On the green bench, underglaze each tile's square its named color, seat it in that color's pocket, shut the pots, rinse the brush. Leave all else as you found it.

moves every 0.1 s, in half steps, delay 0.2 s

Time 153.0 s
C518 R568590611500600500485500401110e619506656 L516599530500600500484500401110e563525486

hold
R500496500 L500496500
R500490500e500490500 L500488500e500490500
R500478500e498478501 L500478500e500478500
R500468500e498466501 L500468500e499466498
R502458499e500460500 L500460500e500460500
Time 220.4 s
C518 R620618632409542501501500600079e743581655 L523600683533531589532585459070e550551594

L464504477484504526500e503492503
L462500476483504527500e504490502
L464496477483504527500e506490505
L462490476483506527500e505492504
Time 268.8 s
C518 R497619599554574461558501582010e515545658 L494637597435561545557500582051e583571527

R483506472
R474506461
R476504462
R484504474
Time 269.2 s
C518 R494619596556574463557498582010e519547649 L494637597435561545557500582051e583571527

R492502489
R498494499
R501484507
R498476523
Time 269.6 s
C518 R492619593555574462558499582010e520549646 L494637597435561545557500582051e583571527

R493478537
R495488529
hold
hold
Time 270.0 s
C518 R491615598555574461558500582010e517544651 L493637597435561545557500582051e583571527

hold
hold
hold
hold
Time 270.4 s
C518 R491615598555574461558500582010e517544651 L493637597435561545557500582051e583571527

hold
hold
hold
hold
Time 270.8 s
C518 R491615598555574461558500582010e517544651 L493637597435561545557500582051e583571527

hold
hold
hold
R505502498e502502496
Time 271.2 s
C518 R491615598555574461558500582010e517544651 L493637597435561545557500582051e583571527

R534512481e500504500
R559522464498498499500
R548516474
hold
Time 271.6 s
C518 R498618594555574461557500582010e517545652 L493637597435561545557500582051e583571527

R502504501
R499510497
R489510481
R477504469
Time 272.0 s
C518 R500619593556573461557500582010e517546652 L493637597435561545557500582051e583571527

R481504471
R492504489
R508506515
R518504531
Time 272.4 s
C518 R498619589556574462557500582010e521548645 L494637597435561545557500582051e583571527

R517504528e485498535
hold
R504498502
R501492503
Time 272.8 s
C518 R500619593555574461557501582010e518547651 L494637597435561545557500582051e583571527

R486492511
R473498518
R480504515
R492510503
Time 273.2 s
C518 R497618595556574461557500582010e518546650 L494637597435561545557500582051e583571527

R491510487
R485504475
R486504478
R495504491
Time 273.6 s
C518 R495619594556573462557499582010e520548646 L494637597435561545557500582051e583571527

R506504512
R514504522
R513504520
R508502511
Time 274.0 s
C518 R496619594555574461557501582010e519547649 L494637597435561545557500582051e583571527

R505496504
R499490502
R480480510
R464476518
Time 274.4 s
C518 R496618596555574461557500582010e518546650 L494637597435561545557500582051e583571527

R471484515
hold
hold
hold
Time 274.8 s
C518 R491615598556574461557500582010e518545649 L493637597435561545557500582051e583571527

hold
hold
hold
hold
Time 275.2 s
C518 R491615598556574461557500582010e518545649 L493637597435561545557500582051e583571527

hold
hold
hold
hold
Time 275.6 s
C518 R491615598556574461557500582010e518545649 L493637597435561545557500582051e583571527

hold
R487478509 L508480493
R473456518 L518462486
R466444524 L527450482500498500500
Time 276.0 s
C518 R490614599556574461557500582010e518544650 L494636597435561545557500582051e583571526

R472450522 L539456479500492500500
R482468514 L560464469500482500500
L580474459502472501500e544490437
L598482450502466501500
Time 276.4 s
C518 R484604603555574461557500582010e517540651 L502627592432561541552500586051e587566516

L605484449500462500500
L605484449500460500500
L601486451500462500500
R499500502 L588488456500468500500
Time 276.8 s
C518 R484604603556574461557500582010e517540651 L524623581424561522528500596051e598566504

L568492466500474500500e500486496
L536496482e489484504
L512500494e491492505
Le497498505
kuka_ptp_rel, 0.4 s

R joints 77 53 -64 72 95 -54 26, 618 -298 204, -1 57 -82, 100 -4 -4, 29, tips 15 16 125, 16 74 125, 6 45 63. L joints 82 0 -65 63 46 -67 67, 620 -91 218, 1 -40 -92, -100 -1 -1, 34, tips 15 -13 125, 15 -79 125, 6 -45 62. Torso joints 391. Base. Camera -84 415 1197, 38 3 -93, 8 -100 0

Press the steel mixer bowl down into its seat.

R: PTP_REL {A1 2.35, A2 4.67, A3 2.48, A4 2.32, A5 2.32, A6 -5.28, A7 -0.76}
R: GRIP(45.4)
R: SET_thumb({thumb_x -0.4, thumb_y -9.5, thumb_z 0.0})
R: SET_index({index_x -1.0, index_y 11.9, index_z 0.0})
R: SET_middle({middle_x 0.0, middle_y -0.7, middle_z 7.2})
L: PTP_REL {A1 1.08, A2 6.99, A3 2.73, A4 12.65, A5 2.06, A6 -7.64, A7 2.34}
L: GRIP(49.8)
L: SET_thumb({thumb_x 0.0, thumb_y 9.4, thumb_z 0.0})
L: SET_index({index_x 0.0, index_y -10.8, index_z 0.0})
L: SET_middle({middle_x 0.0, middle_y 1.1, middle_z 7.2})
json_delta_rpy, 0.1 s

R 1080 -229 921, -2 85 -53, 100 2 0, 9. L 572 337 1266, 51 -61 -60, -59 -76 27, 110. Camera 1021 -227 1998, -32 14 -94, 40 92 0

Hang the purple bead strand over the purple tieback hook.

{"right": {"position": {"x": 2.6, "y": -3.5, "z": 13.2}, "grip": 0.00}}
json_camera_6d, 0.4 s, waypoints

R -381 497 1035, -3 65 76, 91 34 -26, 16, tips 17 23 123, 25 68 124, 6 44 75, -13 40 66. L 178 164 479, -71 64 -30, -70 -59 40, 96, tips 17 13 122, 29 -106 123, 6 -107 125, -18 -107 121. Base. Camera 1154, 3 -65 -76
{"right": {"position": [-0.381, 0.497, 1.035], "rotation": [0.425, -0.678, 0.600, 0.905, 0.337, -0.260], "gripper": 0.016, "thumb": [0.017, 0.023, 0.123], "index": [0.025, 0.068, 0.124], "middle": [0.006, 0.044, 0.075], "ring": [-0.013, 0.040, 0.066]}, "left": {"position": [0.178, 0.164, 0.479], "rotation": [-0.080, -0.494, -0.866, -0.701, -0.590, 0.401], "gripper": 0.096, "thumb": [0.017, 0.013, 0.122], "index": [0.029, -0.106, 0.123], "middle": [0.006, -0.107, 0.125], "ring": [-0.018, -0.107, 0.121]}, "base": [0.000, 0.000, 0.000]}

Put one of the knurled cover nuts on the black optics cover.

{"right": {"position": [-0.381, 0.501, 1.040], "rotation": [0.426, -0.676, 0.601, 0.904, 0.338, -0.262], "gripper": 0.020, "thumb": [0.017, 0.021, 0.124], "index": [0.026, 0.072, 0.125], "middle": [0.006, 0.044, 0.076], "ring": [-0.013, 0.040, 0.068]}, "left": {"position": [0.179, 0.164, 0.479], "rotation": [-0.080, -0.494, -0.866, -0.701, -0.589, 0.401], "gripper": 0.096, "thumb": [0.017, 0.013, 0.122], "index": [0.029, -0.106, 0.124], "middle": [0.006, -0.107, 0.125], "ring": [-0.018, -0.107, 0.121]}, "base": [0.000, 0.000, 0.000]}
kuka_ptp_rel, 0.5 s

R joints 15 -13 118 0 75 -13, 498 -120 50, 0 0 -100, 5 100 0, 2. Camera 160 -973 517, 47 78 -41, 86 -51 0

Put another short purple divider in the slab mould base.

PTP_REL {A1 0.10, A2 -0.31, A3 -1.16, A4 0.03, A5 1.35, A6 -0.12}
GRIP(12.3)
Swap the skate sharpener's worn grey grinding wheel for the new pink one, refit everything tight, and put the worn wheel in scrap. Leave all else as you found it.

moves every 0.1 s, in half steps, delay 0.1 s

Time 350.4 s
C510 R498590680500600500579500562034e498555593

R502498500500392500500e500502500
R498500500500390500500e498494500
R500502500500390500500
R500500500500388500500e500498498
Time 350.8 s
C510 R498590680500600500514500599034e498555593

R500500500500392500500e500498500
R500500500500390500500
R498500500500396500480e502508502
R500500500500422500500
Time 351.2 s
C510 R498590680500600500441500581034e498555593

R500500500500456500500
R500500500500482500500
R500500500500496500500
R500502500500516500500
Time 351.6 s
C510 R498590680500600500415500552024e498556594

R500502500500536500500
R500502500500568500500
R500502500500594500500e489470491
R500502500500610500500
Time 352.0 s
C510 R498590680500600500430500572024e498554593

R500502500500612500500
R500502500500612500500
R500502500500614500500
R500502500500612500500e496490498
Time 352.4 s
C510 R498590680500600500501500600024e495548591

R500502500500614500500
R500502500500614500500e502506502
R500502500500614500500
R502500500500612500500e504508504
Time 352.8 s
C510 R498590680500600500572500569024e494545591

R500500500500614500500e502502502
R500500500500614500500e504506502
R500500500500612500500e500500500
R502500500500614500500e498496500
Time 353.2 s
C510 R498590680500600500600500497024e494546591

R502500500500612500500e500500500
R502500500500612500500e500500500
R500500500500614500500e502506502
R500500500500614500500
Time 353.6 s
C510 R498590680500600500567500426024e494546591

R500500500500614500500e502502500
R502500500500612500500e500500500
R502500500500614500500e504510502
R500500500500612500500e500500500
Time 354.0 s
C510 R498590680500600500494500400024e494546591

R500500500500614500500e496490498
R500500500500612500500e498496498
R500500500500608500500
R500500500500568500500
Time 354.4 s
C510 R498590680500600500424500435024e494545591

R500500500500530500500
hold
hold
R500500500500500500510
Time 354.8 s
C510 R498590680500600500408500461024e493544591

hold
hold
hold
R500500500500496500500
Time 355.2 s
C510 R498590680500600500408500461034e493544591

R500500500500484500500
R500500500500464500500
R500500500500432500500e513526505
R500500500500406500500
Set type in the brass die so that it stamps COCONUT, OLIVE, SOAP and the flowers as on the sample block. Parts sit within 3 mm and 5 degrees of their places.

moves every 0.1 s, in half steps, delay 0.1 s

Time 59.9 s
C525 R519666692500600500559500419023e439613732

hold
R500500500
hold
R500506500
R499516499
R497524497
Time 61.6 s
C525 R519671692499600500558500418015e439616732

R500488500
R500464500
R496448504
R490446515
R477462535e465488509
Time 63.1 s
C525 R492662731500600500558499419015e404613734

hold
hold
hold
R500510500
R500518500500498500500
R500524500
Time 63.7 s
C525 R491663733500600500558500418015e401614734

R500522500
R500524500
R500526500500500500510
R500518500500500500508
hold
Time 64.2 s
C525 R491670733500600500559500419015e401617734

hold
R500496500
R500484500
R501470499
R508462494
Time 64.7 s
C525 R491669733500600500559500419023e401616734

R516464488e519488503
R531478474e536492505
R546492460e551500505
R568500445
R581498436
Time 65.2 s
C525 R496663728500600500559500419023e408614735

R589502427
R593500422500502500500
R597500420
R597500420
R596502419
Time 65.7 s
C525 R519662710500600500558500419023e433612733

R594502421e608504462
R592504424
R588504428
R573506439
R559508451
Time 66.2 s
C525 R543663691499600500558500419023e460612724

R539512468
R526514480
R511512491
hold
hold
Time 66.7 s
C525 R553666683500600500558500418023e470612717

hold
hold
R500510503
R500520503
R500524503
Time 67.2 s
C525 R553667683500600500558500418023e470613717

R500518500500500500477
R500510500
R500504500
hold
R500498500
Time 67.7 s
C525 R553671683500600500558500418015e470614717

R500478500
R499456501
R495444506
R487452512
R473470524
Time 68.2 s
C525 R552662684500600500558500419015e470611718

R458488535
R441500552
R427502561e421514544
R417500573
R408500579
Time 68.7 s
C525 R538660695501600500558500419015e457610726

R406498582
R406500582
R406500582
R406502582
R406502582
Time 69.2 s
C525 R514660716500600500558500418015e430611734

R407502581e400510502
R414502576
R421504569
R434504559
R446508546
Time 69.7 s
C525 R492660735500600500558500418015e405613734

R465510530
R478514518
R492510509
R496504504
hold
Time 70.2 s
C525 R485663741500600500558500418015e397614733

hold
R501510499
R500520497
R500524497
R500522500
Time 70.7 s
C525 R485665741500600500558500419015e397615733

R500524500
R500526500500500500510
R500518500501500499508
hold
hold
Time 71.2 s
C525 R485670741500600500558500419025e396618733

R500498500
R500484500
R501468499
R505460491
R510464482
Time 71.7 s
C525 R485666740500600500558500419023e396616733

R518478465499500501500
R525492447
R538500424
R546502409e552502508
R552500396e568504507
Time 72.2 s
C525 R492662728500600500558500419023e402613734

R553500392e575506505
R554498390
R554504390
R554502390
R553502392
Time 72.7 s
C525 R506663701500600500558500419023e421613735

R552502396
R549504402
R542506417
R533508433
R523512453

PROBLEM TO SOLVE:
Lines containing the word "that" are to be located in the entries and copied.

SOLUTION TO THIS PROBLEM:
On the green bench, underglaze each tile's square its named color, seat it in that color's pocket, shut the pots, rinse the brush. Leave all else as you found it.
Set type in the brass die so that it stamps COCONUT, OLIVE, SOAP and the flowers as on the sample block. Parts sit within 3 mm and 5 degrees of their places.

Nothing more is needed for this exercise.